From then on, I knew that I had to trust my gut when it came to how to care for my kid. I'd never been a parent before, but I knew how to be a human and I knew how to care for another human being. Caring for another human being simply requires empathy and a recognition that the person you are caring for is another human -- no matter how small, how young, how old, how mobile, how healthy, how sick. They are a human, and they should be treated with respect and dignity.

Because babies can only communicate by crying (and sometimes mysterious hand gestures that are supposed to signal that they're hungry), we forget that they are humans. They have minds, they can and do process the world, what’s going on around them, and how people respond to them. They have mental health. They are biologically wired to connect to their caregivers so they can survive. They are wired to tell us that they need something by crying. Crying is, in fact, our very first form of communication. Crying is always a message, an ask for connection — whether you're a baby, a toddler, or a full-grown adult.

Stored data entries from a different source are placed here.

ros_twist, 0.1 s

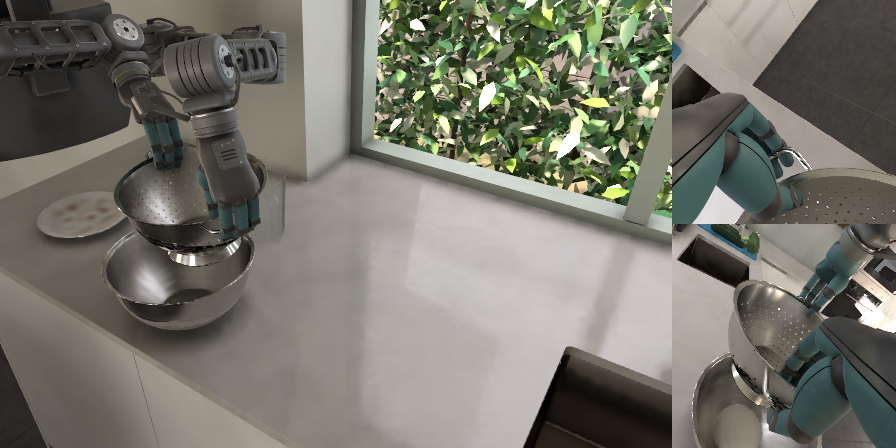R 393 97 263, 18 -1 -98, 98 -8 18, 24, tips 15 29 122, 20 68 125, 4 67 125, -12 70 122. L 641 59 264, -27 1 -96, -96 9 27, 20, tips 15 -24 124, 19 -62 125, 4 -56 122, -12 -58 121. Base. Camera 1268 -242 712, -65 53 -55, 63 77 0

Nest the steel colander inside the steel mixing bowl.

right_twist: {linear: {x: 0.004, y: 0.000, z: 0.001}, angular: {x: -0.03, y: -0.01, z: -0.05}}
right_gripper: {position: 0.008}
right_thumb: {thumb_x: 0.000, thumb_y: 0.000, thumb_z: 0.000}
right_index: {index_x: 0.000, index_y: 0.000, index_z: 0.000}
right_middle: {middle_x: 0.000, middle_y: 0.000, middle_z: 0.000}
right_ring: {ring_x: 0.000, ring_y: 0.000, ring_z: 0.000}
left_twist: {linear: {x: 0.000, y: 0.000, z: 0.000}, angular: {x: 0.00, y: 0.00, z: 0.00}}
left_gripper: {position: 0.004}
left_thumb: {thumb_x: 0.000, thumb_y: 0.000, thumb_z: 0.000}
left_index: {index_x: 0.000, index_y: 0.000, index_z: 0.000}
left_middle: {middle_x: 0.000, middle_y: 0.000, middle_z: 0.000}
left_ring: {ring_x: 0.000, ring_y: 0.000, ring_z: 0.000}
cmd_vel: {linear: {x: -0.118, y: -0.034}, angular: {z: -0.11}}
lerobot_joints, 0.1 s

(Also, their little brains are still forming! Their little brains will be forming until they're 25 years old! When they're so young, all they know is the comfort of the womb! And now they're out in this cold, bright, weird world, and they just want something familiar and comforting -- their caregivers! They can't do things their brains aren't developed enough to do (like sleep through the night by themselves! or regulate their emotions! or “self-soothe.” Many adults can't even do these things and *their* brains ARE fully developed (yikes!)!).)


My kid is now 2 and a half years old, and we're here. Bedsharing, nursing to sleep, contact napping, following our guts. We have more good nights than bad, but when the nights are bad, they feel really terrible. The terrible nights feel like they go on forever, but the reality is: it all changes. The tough times pass. From birth to now, we have lived through so much change. I know that one day, she will want to sleep in her own bed, and I'll be so happy and so sad and so proud at the same time.

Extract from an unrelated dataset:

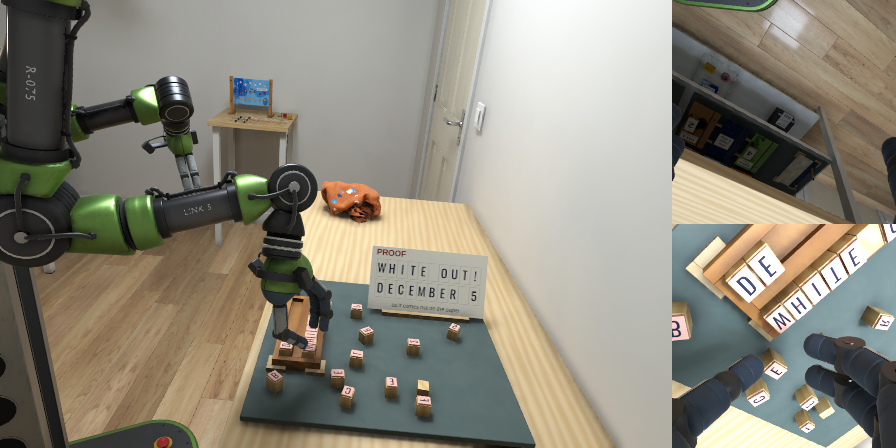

I try to remind myself of this when I am about to lose my shit. I am not always successful at not losing my shit. Yesterday, after the worst night, I did several things to survive the day:

  • drank a lot of water

  • spent time in the sunshine

  • ate a high protein breakfast (scrambled eggs with ricotta)

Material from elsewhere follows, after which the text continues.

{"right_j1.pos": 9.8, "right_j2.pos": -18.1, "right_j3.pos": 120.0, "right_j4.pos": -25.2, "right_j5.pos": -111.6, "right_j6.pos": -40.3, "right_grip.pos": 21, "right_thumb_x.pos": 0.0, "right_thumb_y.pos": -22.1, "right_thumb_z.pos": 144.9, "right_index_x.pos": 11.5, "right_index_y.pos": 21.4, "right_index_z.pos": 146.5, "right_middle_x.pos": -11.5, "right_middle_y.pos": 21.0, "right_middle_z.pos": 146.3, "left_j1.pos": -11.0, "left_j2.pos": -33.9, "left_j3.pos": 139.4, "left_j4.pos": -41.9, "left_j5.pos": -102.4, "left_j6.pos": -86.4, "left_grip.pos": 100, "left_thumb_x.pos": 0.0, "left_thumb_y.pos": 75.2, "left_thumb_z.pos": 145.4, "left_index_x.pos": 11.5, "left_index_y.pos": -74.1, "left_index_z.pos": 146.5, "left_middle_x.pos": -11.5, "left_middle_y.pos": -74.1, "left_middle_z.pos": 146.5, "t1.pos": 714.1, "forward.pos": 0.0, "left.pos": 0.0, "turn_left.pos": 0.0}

  • did some yoga for energy (always with Adriene)

  • did a meditation for inner peace (again, with Adriene!)

  • threw together some whole wheat raspberry scones in a normal amount of time and popped them in the oven before my kid got home from swim lessons

  • napped while my kid napped

  • breathed a LOT

I have to remind myself, though, that even though yesterday felt like a good day despite the exhaustion, I don't have it all figured out. I, actually, never will, because every day is different. And that's okay. It's okay to take the day as it comes. To take a few minutes to close my eyes, imagine my mother’s voice and what she might say to me. Listen to my body and heart and spirit so I can do what I can to take care of myself so I can take care of my kid. What worked yesterday may not work on the next hard day.

Everything changes, nothing lasts forever.

But I did have everything figured out yesterday, though, and I will take that win.